16 February 2017, The Tablet

Church of England Bishops back to the drawing board after Synod blocks gay marriage report


After the vote Justin Welby called for a 'radical new Christian inclusion in the Church.'


Gay Christians have welcomed the unprecedented defeat of a Church of England report that backed the traditional understanding of marriage as between a man and a woman.

The bishops’ report on sexuality, the product of years of “shared conversations”, was rejected by General Synod yesterday after it failed to win the support of all three Houses.

While the report was backed by the Houses of Bishops and Laity, the house of Clergy, which is made up of priests and rectors, voted 100 to 93 against the motion.

The set back for the Anglican hierarchy forces the House of Bishops to produce another report for debate at a later Synod.

The report, which said it would uphold traditional teaching on marriage while striving to allow pastors “maximum freedom”, called for a fresh culture of support and welcome for gay Christians.

But campaigners rejected it as a “weird fudge”.

Jayne Ozanne, a gay member of the Synod, welcomed the move. “'We can now work together to help build a Church that is broad enough to accept the diversity of views that exist within it, courageous enough to address the deep divisions that exist between us and loving enough to accept each other as equal members of the Body of Christ,” she said, according to Christian Today.

Speaking on Twitter yesterday Vicky Beeching, a campaigner for LGBT equality in the Church, welcomed the rejection of the report. “These are the small, incremental steps by which change comes to the Church of England. Nothing radical happens overnight. Takes patience,” she said.

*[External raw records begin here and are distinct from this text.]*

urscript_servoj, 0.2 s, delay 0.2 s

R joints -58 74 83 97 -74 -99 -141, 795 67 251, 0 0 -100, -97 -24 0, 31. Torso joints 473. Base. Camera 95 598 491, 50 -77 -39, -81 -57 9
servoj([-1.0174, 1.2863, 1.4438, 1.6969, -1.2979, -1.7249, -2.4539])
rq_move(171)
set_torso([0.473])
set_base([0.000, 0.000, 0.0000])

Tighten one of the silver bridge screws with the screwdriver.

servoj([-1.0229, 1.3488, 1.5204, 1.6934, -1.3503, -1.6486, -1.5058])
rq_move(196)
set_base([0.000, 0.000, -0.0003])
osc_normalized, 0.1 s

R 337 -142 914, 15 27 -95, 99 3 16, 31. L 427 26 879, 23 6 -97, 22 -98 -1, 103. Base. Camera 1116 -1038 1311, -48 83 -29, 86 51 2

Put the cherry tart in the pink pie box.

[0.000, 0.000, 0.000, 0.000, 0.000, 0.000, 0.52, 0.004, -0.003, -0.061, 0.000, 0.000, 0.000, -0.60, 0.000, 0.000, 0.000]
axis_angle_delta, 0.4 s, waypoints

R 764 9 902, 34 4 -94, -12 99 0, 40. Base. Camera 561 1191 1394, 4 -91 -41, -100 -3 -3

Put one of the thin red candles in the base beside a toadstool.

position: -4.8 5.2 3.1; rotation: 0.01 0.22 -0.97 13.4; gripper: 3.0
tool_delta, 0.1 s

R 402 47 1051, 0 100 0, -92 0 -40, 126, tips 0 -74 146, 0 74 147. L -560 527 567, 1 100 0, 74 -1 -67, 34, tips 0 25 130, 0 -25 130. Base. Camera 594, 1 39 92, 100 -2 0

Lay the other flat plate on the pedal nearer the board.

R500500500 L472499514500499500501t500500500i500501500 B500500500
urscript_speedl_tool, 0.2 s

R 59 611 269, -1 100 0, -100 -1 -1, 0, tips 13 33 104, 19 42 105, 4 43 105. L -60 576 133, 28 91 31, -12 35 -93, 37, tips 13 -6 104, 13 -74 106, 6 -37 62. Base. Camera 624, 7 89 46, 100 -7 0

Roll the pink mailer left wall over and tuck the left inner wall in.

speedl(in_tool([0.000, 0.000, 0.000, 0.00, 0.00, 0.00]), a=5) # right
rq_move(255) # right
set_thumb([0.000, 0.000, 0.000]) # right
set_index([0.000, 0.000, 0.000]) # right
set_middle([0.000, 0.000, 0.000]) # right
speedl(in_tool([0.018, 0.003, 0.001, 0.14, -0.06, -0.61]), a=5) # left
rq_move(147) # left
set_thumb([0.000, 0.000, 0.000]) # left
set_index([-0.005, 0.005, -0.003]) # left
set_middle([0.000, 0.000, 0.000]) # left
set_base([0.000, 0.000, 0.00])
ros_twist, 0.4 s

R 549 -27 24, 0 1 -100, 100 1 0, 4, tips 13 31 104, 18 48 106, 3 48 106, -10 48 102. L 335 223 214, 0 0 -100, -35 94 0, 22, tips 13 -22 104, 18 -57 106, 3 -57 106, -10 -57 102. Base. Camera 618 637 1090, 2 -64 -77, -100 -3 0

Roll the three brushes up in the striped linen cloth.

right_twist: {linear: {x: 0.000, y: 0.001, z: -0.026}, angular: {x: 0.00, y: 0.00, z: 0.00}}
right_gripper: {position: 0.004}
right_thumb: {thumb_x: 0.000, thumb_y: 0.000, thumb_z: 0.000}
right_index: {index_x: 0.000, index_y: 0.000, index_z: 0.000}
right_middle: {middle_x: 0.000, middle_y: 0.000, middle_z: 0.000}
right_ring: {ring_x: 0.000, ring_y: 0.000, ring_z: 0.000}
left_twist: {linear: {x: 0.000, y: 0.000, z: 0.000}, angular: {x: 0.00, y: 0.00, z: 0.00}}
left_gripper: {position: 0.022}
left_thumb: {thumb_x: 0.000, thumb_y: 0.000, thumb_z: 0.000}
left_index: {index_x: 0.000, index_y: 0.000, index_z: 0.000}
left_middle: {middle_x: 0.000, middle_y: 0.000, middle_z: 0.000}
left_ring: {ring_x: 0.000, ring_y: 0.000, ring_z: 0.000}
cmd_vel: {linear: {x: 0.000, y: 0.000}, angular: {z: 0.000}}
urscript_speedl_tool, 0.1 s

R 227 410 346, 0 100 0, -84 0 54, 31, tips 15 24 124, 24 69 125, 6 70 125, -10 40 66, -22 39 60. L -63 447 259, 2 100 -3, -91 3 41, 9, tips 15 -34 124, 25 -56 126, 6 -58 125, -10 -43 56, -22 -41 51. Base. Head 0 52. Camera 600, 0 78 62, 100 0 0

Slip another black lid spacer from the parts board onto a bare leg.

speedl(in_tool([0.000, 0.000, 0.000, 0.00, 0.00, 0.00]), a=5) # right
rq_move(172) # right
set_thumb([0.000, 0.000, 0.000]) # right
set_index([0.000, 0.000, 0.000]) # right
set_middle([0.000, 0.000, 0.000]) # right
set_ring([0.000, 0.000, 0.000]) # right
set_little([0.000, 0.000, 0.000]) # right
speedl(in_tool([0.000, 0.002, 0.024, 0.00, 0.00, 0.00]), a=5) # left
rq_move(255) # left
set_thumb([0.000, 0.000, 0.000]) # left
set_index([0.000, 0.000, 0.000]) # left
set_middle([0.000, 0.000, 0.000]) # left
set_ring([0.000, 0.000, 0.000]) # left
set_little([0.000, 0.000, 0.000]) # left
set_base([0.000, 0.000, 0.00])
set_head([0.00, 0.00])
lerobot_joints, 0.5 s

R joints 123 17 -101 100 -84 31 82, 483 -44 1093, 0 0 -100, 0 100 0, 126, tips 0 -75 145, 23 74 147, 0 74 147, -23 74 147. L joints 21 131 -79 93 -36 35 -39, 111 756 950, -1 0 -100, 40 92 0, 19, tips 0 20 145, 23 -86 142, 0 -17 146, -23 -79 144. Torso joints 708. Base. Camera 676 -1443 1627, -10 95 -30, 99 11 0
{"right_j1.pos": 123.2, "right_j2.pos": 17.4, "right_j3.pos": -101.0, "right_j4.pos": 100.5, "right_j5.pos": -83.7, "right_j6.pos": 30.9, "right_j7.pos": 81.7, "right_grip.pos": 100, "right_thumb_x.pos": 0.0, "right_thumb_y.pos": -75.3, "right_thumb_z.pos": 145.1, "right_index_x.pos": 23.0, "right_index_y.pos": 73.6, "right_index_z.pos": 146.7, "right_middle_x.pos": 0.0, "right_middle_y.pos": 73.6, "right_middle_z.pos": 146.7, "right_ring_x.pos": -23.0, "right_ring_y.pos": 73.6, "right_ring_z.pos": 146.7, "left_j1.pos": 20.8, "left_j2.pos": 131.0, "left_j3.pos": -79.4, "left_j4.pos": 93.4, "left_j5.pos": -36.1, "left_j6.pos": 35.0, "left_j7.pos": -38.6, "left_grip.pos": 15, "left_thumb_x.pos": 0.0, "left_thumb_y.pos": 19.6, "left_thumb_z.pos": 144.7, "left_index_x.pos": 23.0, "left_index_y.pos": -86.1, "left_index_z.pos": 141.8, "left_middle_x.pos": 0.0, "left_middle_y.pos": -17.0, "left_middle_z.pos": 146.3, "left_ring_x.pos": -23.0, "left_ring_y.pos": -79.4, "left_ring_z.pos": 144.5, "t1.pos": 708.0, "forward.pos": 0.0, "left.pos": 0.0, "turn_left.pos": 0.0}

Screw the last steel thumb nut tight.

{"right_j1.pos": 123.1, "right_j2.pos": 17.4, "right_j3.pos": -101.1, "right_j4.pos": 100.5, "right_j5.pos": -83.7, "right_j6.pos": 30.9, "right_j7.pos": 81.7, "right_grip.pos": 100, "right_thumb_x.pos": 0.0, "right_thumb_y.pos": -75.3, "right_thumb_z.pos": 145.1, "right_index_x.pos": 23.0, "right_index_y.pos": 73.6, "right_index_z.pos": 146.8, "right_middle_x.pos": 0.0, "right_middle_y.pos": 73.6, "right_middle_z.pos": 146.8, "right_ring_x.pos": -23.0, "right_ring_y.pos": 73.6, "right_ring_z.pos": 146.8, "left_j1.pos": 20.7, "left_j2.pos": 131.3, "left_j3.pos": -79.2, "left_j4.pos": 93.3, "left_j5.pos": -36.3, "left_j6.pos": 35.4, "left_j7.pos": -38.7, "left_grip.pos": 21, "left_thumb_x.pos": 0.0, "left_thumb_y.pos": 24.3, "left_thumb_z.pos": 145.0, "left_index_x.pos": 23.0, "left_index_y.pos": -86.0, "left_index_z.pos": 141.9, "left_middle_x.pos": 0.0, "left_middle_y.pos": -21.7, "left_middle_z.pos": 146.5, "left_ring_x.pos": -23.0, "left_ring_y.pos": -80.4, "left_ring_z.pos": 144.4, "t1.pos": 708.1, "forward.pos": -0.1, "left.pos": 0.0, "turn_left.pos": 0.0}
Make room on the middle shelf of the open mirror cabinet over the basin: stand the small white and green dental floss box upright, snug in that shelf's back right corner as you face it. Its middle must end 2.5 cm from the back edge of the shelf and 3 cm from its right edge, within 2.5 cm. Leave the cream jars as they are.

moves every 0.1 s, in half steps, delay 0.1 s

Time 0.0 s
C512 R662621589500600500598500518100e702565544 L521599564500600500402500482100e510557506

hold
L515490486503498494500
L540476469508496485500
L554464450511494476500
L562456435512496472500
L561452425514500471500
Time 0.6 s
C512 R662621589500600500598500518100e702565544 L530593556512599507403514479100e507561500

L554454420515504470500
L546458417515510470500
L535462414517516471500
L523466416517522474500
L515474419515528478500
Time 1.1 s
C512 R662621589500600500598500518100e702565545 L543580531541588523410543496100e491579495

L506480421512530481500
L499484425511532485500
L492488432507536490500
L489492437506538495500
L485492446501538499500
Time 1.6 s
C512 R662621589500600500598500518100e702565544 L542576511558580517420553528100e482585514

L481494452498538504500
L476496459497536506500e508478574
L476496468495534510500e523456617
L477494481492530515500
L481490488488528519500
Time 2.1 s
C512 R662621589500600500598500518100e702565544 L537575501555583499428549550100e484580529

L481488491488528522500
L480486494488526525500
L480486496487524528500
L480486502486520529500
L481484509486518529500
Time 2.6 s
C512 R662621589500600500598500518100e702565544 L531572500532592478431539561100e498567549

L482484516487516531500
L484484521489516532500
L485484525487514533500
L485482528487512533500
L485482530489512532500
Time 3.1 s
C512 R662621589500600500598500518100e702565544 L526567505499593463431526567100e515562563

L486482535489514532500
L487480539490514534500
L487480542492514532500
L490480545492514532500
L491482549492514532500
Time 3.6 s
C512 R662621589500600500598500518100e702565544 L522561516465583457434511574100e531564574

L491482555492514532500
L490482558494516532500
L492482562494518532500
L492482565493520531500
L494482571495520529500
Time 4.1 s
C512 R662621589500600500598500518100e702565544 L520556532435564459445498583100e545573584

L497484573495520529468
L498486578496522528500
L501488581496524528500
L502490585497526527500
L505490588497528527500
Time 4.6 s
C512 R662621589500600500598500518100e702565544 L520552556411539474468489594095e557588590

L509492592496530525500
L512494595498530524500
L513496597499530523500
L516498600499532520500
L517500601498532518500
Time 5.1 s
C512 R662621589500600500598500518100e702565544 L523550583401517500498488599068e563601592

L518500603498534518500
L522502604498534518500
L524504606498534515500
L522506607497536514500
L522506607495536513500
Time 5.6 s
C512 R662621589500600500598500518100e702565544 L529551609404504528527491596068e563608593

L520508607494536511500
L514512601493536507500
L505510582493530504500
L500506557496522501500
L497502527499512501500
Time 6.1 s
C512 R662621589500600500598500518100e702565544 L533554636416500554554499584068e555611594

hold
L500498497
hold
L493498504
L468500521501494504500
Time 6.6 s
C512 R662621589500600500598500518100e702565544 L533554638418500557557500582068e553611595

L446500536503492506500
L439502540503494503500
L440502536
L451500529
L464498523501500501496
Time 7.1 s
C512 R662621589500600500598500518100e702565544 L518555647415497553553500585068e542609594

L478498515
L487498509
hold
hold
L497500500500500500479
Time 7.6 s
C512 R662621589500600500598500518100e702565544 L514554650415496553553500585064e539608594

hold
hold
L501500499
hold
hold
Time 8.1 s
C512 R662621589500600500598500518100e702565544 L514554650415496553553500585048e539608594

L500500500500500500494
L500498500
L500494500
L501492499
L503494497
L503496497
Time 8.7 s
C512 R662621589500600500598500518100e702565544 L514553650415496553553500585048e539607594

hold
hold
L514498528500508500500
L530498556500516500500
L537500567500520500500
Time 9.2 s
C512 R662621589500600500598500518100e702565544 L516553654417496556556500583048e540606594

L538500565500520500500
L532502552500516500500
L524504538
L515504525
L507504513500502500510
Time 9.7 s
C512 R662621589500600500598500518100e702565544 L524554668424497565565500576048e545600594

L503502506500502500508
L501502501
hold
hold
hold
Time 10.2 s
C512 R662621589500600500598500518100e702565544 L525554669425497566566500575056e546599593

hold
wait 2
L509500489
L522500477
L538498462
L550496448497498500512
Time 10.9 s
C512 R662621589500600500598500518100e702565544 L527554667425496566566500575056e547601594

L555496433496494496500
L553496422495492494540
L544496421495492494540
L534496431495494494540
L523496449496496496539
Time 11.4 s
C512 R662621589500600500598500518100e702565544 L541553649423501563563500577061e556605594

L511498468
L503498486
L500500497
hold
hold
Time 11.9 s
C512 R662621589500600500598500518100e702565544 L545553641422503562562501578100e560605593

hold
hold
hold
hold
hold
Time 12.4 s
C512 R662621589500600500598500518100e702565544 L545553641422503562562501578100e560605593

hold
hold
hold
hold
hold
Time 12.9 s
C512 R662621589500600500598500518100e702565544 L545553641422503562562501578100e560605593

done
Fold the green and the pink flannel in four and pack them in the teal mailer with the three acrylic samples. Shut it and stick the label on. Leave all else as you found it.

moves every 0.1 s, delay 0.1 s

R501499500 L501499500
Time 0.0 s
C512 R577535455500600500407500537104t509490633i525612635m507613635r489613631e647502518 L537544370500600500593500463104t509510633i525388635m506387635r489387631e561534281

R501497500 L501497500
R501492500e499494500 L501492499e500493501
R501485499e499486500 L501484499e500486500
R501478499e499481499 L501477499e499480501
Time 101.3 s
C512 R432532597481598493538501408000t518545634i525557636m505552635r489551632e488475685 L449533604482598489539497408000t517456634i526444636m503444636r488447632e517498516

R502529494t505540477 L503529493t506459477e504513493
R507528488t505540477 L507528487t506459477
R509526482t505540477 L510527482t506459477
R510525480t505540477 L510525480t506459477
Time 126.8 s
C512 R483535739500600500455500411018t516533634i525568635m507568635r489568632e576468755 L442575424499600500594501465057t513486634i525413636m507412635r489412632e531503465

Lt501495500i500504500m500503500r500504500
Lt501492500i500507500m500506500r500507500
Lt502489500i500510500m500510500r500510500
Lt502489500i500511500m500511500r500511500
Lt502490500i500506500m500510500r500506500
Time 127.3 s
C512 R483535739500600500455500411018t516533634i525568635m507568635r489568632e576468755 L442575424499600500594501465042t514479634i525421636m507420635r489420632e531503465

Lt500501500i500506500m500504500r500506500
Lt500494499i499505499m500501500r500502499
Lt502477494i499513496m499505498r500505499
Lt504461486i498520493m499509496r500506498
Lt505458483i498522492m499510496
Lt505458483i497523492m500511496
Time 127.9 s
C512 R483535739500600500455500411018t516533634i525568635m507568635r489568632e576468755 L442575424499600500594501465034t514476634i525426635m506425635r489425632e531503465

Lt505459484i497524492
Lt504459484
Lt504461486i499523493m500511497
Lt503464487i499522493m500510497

After the vote the Archbishop of Canterbury, Justin Welby, called for a “radical new Christian inclusion in the Church.”

He went on: “How we deal with the real and profound disagreement - put so passionately and so clearly by many at the Church of England’s General Synod debate on marriage and same-sex relationships today - is the challenge we face as people who all belong to Christ. To deal with that disagreement, to find ways forward, we need a radical new Christian inclusion in the Church. This must be founded in scripture, in reason, in tradition, in theology; it must be based on good, healthy, flourishing relationships, and in a proper 21st century understanding of being human and of being sexual.”

 

PICTURE: Members of the Lesbian and Gay Christian Movement gather outside of the General Synod at Church House in London ahead of the vote.